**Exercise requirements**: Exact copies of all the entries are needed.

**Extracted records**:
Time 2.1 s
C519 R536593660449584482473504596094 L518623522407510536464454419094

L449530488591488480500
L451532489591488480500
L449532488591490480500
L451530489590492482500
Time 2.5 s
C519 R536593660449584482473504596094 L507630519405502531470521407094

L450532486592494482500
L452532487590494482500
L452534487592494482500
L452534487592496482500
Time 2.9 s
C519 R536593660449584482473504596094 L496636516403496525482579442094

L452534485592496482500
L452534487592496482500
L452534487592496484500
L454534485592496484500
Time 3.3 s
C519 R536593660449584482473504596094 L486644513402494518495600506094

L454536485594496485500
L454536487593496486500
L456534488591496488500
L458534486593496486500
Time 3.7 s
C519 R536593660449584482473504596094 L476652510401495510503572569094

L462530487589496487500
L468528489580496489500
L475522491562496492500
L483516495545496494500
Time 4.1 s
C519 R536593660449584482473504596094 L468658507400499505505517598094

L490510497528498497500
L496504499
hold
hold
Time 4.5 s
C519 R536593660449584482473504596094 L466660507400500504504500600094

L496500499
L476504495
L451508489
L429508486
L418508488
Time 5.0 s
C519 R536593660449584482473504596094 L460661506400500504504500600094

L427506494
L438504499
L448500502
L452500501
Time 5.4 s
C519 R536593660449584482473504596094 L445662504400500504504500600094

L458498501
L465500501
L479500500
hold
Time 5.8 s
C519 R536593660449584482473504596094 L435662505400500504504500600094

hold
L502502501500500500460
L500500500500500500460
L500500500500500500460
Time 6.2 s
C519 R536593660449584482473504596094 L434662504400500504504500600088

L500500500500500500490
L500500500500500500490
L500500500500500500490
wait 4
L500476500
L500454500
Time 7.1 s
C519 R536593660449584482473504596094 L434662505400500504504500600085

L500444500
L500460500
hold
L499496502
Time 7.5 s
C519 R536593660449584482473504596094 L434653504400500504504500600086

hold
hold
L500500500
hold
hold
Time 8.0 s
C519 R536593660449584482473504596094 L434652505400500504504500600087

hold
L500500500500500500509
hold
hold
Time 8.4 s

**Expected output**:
Time 2.1 s
C519 R536593660449584482473504596094 L518623522407510536464454419094

L449530488591488480500
L451532489591488480500
L449532488591490480500
L451530489590492482500
Time 2.5 s
C519 R536593660449584482473504596094 L507630519405502531470521407094

L450532486592494482500
L452532487590494482500
L452534487592494482500
L452534487592496482500
Time 2.9 s
C519 R536593660449584482473504596094 L496636516403496525482579442094

L452534485592496482500
L452534487592496482500
L452534487592496484500
L454534485592496484500
Time 3.3 s
C519 R536593660449584482473504596094 L486644513402494518495600506094

L454536485594496485500
L454536487593496486500
L456534488591496488500
L458534486593496486500
Time 3.7 s
C519 R536593660449584482473504596094 L476652510401495510503572569094

L462530487589496487500
L468528489580496489500
L475522491562496492500
L483516495545496494500
Time 4.1 s
C519 R536593660449584482473504596094 L468658507400499505505517598094

L490510497528498497500
L496504499
hold
hold
Time 4.5 s
C519 R536593660449584482473504596094 L466660507400500504504500600094

L496500499
L476504495
L451508489
L429508486
L418508488
Time 5.0 s
C519 R536593660449584482473504596094 L460661506400500504504500600094

L427506494
L438504499
L448500502
L452500501
Time 5.4 s
C519 R536593660449584482473504596094 L445662504400500504504500600094

L458498501
L465500501
L479500500
hold
Time 5.8 s
C519 R536593660449584482473504596094 L435662505400500504504500600094

hold
L502502501500500500460
L500500500500500500460
L500500500500500500460
Time 6.2 s
C519 R536593660449584482473504596094 L434662504400500504504500600088

L500500500500500500490
L500500500500500500490
L500500500500500500490
wait 4
L500476500
L500454500
Time 7.1 s
C519 R536593660449584482473504596094 L434662505400500504504500600085

L500444500
L500460500
hold
L499496502
Time 7.5 s
C519 R536593660449584482473504596094 L434653504400500504504500600086

hold
hold
L500500500
hold
hold
Time 8.0 s
C519 R536593660449584482473504596094 L434652505400500504504500600087

hold
L500500500500500500509
hold
hold
Time 8.4 s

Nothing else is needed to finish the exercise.